Just 7 games through this 16 game season, Minnesota fans might as well pack it in. The ship of success and playoff hopes is sailing away faster than a lifeboat from Cuba. Let’s wave the white flag, give the microphone to the fat lady, and pull back the sheets on the bed. At not even the midway point of the 2014 season, we Vikings fans might as well suck down a little drowsy Benadryl and lose ourselves in a 10-month slumber until next season arrives.

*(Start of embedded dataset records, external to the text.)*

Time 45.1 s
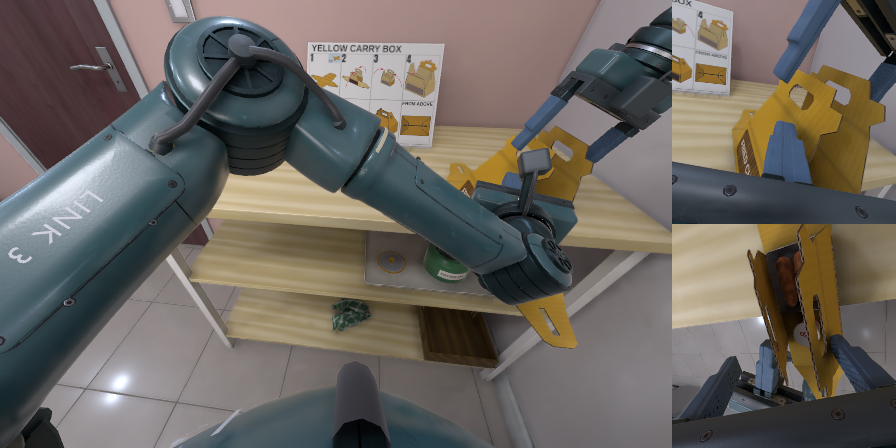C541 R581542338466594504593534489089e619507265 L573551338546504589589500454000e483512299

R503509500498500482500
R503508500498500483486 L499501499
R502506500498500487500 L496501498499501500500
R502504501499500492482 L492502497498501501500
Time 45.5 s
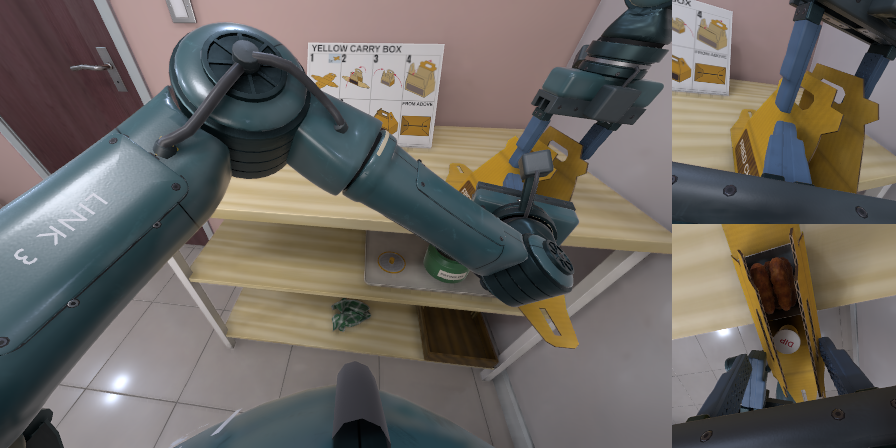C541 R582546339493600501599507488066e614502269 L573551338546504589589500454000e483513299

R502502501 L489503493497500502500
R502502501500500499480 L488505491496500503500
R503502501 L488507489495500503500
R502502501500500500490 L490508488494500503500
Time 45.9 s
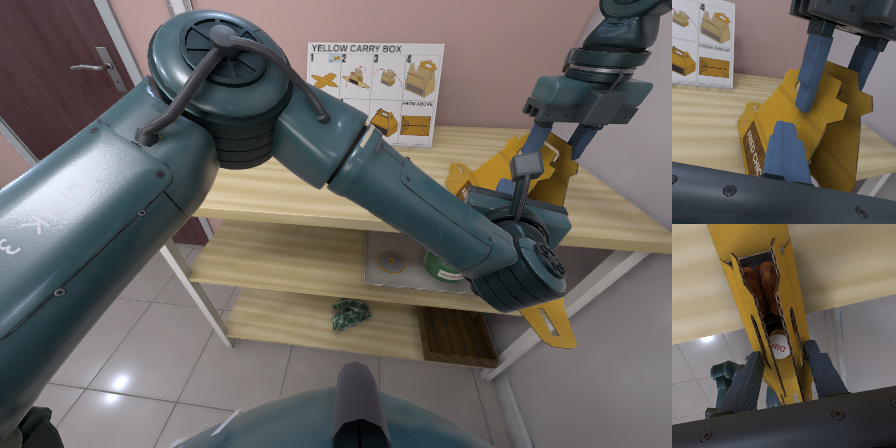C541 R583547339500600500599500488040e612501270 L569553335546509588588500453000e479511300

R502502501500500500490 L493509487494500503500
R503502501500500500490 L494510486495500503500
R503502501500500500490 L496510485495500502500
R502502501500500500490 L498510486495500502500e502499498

It’s an absolute shame that all hope is lost at such an early point in the season, but I can’t remember a game where I’ve been less emotionally involved than I was on Sunday. I knew deep down, through the entire game, that Minnesota would find a way to lose, and that is a terrible and unfulfilling way to watch a football game. It’s like watching Friday Night Lights more than once. You already know that they’re going to lose, and it’s still miserably disappointing every time. Minnesota’s defense gave them every opportunity to win the game (aside from allow a Bills TD drive in the final minutes of the game), and yet, this gutted, injury-ravaged, anemic, lifeless, bottom of the barrel, turnover-prone, playmaker-lacking offense again failed to show up to the game.

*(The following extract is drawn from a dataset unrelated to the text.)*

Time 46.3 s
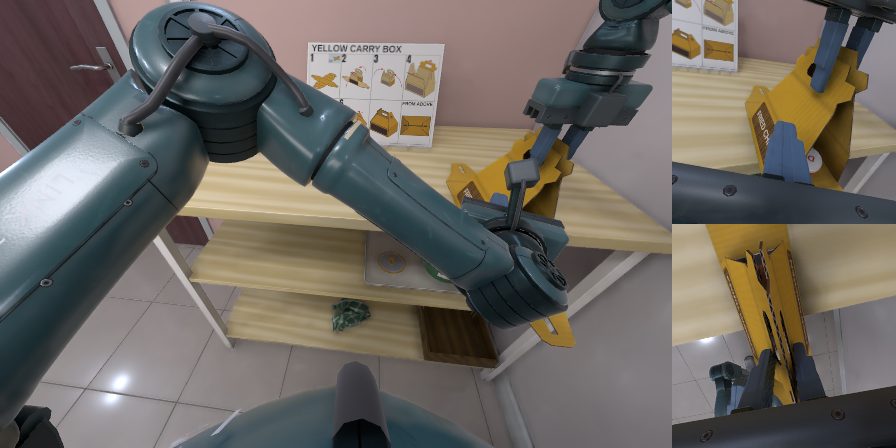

The Vikings did virtually nothing offensively to rouse any enthusiasm or excitement going forward. Sure they ran the ball better than most teams have been able to against the Bills (29 carries for 158 yards), but the Vikings again shot themselves in the foot time and time again by allowing sacks, committing penalties, and turning the ball over. Like the high beams of an oncoming semi shining right in your eyes, it was again blindingly obvious that Minnesota’s offensive line cannot protect Teddy Bridgewater, and the Vikings netted just 118 passing yards (157 passing yards minus 39 yards lost to sacks). That pathetic passing output is also an indictment on Minnesota’s lack of receiving playmakers (Cordarrelle Patterson sure isn’t one as it turns out). And the last thing that the Minnesota faithful want to see is our young quarterback’s development stunted and perhaps even totally derailed by a line that won’t protect and receivers that can’t get open. It is definitely nerve-racking to see Minnesota’s prospective future leader take-on bad habits while he repeatedly gets punished in the pocket.

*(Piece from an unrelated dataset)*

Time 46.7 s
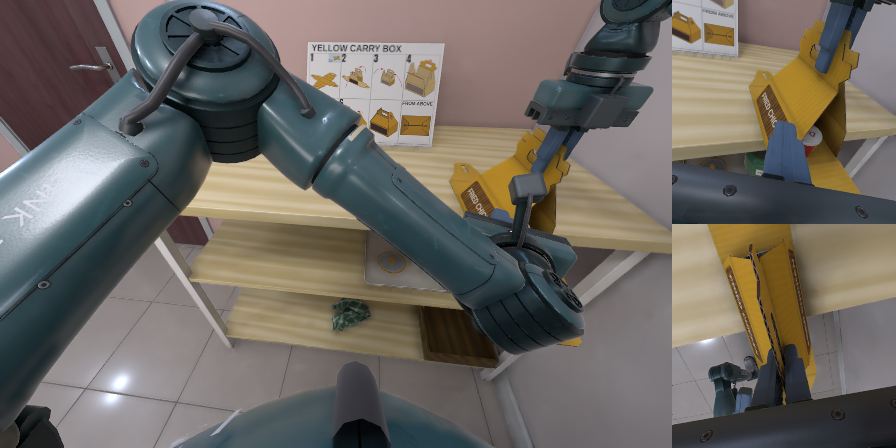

At this point, the best thing that the Vikings can hope for is week-by-week positive development of the future key/star players that this team will need to step up in order to have any success. Obviously, Teddy Bridgewater needs to start limiting his mistakes and getting more comfortable in the NFL game, but young guys like Jerick McKinnon, Anthony Barr, Matt Kalil, Sharrif Floyd, Xavier Rhodes, Josh Robinson, Harrison Smith, and Cordarrelle Patterson, among others, need to continue to develop and improve so that this team can build a strong foundation of talented young players for (fingers crossed) future success.
It certainly bites that this season has essentially devolved into practice for next season, but unfortunately, it’s all that we’re left with. What a sad and familiar feeling.